The cumulative effect is to intimidate those who believe themselves not well enough informed to contradict so high an authority. We are far from the realm of Jane Austen’s light and ironic “It is a truth universally acknowledged.” When J. K. Galbraith enunciates a truth universally acknowledged, he does not want us to smile inwardly; he wants us to fear not being included in le tout Paris of correct, generous, and humane thought. What fool does not wish to be on the side of the inevitable? Who does not want to recognize what has so long been recognized? Who dares to deny that what the Paul M. Warburg Professor of Economics says three times is true?

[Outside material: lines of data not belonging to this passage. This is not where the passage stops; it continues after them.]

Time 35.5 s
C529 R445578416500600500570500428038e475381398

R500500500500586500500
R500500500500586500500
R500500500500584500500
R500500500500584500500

It’s hard to convince most Americans that a) those who are raised at the top hold a high opinion of themselves and a low one of the rest of humanity and b) they’re so convinced of their own rectitude that they’re oblivious to the real nature of their idea.  It’s been that way for a long time.  As I said in a post about growing up in Palm Beach:

Attitudes from the “coasts” about “flyover country” in the U.S. have been deep seated for a long time; stage productions like this only reinforced that. It’s fair to say that, if the “Religious Right” had fully grasped the contempt they were held in when the movement first got going in the late 1970’s they would not have started the Moral Majority: they would have started a revolution.

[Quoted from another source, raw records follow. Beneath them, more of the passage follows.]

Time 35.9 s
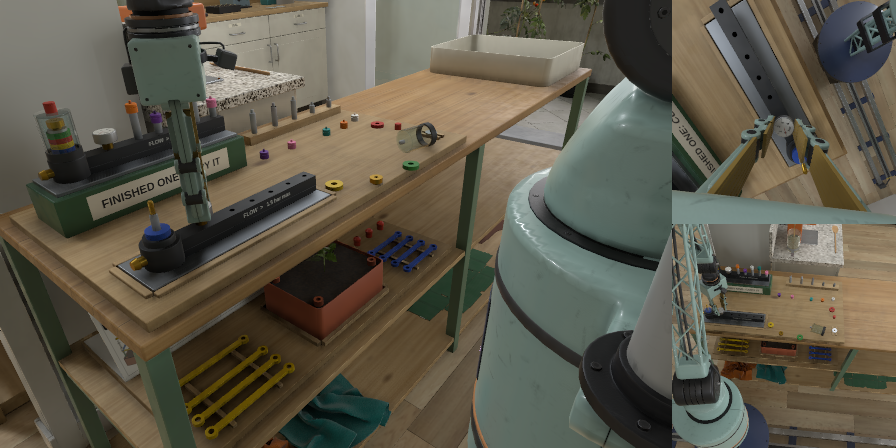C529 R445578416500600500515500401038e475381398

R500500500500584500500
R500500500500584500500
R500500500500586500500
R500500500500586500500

Dalrymple also notes this:

There remains, however, an astonishingly gaping absence in Galbraith’s worldview. While he is perfectly able to see the defects of businessmen—their inclination to megalomania, greed, hypocrisy, and special pleading—he is quite unable to see the same traits in government bureaucrats. It is as if he has read, and taken to heart, the work of Sinclair Lewis, but never even skimmed the work of Kafka.

Had he done this, his view of the world would have been much more cynical and less roseate.  Besides, he should have read Kafka long before Sinclair Lewis.

Why?  Because Kafka is European!  Any real elitist snob knows that!

3 thoughts on “John Kenneth Gaibraith, the Real Elitist Snob”

    1. It’s interesting to note that Late Roman law enshrined a different legal standard for the honestiores at the top and the humiliores at the bottom, and that’s probably the origin of the word “privilege” which, as the article points out, translates as “private law.”

      The problem with Galbraith is that he was very solicitous about the faults of business people but blind to those in the government. But exceptionalistic attitudes are common to both and it’s hard to demonstrate that one is more commendable than the other. The balance of power may and does change between them but if either sucks of the oxygen of society the result at the bottom is the same.

      One Christian solution to this problem has been distributionism, whose advocates have included Hillaire Belloc, G.K. Chesterton and (in a subtle way) J.R.R. Tolkien. But that would involve a decentralisation of power that, right at the moment, doesn’t have a big enough fan club–or one that is in a position to make it happen–in our society.

  1. There are some attractive things about distributivism, but frankly, I’m not sure how we could get there from here at this point, and not just because everybody is enthralled with centralized power. One thing that someone suggested somewhere was tax incentives for employee-owned corporations (ESOP’s) and producer cooperatives. I would favor that, along with an emphasis on more of generalized cooperative/credit union model for most banking (and I would probably add tax incentives for companies to accept collective bargaining and unionization of their employees).